I stand before two large 'tumuli' at the southern end of the spit - the Labs - metal constructs and piping 'growing' out of their inland facing edges, wide concrete mouths at the other, screaming out to sea - these lead on to the 'pagoda' buildings, the test chambers (Labs 4 and 5) that look like square mushrooms and are the trademark silhouettes of the Ness - the earth and shingle pitted and undulating as if given way deep beneath during test explosions - stray metal objects, some a livid red in their rusting, are scattered and so twisted, spelling out words in new languages: cuneiforms, ciphers (to the gods of war looking down, waiting for the correct plea to come through?) - the whole spit is so unearthly and desolate, dramatic, surrounded by the sudden horizon line to nothingness - the dry, burning sky above, the harsh scrub and blistered sand and shingle make me lose track of my location, the eye has little to corroborate distance so all distances become one and the same, the pervading sense of being in a desert broken only by the sinister and apocalyptic traces of man -

Then a singing note comes on the wind, rising and falling in odd harmony, a thrumming deep inside the air itself and I am baffled as to its source - sitting in the Bomb Ballistics Building, looking out through the observers window across the striated shingle that runs to the sea - and that song just rises from nowhere, pitch perfect - I suspect it is the force of the wind running through some material in the building itself, the metal struts maybe, vibrating at a magical frequency and becoming a constant hum - or maybe, just maybe, it is the undetermined noise that stopped Cobra Mist?

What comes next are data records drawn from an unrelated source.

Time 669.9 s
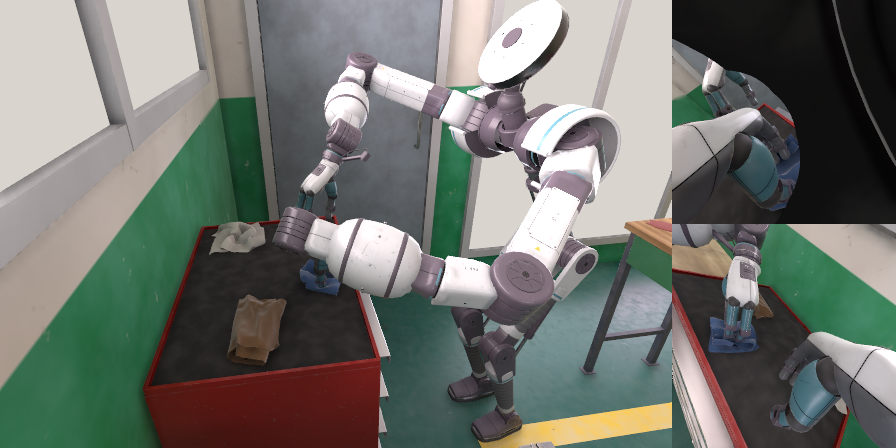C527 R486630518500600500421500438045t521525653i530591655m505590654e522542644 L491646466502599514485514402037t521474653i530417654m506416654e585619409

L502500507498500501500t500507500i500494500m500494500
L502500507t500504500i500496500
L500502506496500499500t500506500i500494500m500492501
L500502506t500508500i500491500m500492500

That the earth itself began to sing as defence, protection? Or maybe it is simply the background hum the universe makes which even the US military could not reckon with. I'd like to think so. Here where the view out to bomb impact sites is bleached by the overwhelming daylight, where kine-theodolites recorded the descent of freshly dropped bombs into the ocean - I'd like to think it took nothing more than simple music to stop the arrogant Argonauts of progress -

Up on the roof there is a large, heavy set of viewing glasses mounted on a steel podium - their lenses are tinted and aged now so that when one looks through them they add a kind of puce yellow tint to the view; and gazing at the two 'pagodas' this lends them an added hint of post-apocalyptic nightmare; that the light of the sun has become semi-obscured by risen dust-clouds of atomic explosions and fallout, and all beneath is subsumed by heat and dry dust, of the earth trying to come to terms with its own radical demise and struggling, sick, yellow -

Down on the beach, detritus collects at the high tide mark, a line of blackened seaweed marking the furthest point inland that the water gets and among it a multitude of artifacts brought here by the deep currents out in the North Sea and thrown up onto the land:

faded pink plastic sunscreen and baby oil bottles;
yellow plastic spades;
red 'Prince' cigarette packets with health warnings in Russian or Polish;
yellow hard hats;
shoes, sandals, trainers - always in singles, never in pairs, and totally forlorn, hinting at some watery demise;
wire mesh and netting in all shades of azure blue and stinking of the sea;
and a brown leather glove giving the shoreline the finger -

Lost histories - fresh journeys passing.